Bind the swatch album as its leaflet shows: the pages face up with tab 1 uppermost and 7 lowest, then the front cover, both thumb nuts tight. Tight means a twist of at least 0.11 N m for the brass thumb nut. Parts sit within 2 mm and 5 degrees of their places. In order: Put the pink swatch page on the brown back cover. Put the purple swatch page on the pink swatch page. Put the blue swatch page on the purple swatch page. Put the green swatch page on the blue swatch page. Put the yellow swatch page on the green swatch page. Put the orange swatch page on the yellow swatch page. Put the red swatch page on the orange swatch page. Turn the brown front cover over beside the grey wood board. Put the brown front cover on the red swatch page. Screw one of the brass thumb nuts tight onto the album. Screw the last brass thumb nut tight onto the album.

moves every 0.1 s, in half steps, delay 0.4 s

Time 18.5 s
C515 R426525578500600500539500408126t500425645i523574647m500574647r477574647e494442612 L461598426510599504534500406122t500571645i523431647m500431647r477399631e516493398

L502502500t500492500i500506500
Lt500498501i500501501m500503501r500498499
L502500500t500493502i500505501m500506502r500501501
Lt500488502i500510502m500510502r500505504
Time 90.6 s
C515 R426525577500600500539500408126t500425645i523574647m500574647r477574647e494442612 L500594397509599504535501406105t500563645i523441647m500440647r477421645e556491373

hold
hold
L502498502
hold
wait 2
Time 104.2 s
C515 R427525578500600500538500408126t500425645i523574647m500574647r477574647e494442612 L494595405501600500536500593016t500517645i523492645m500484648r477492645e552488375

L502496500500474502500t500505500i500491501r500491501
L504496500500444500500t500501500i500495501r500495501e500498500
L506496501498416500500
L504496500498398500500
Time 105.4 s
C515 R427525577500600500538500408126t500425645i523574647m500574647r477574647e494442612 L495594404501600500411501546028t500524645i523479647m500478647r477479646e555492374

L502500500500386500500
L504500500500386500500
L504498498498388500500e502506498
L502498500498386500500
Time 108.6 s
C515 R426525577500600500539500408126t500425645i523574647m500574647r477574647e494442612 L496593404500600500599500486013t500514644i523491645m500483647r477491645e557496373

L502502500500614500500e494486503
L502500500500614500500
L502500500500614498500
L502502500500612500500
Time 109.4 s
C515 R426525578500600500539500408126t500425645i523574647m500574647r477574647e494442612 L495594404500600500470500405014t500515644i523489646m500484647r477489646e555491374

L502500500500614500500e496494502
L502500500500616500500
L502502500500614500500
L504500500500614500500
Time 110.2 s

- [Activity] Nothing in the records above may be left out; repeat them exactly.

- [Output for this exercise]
Bind the swatch album as its leaflet shows: the pages face up with tab 1 uppermost and 7 lowest, then the front cover, both thumb nuts tight. Tight means a twist of at least 0.11 N m for the brass thumb nut. Parts sit within 2 mm and 5 degrees of their places. In order: Put the pink swatch page on the brown back cover. Put the purple swatch page on the pink swatch page. Put the blue swatch page on the purple swatch page. Put the green swatch page on the blue swatch page. Put the yellow swatch page on the green swatch page. Put the orange swatch page on the yellow swatch page. Put the red swatch page on the orange swatch page. Turn the brown front cover over beside the grey wood board. Put the brown front cover on the red swatch page. Screw one of the brass thumb nuts tight onto the album. Screw the last brass thumb nut tight onto the album.

moves every 0.1 s, in half steps, delay 0.4 s

Time 18.5 s
C515 R426525578500600500539500408126t500425645i523574647m500574647r477574647e494442612 L461598426510599504534500406122t500571645i523431647m500431647r477399631e516493398

L502502500t500492500i500506500
Lt500498501i500501501m500503501r500498499
L502500500t500493502i500505501m500506502r500501501
Lt500488502i500510502m500510502r500505504
Time 90.6 s
C515 R426525577500600500539500408126t500425645i523574647m500574647r477574647e494442612 L500594397509599504535501406105t500563645i523441647m500440647r477421645e556491373

hold
hold
L502498502
hold
wait 2
Time 104.2 s
C515 R427525578500600500538500408126t500425645i523574647m500574647r477574647e494442612 L494595405501600500536500593016t500517645i523492645m500484648r477492645e552488375

L502496500500474502500t500505500i500491501r500491501
L504496500500444500500t500501500i500495501r500495501e500498500
L506496501498416500500
L504496500498398500500
Time 105.4 s
C515 R427525577500600500538500408126t500425645i523574647m500574647r477574647e494442612 L495594404501600500411501546028t500524645i523479647m500478647r477479646e555492374

L502500500500386500500
L504500500500386500500
L504498498498388500500e502506498
L502498500498386500500
Time 108.6 s
C515 R426525577500600500539500408126t500425645i523574647m500574647r477574647e494442612 L496593404500600500599500486013t500514644i523491645m500483647r477491645e557496373

L502502500500614500500e494486503
L502500500500614500500
L502500500500614498500
L502502500500612500500
Time 109.4 s
C515 R426525578500600500539500408126t500425645i523574647m500574647r477574647e494442612 L495594404500600500470500405014t500515644i523489646m500484647r477489646e555491374

L502500500500614500500e496494502
L502500500500616500500
L502502500500614500500
L504500500500614500500
Time 110.2 s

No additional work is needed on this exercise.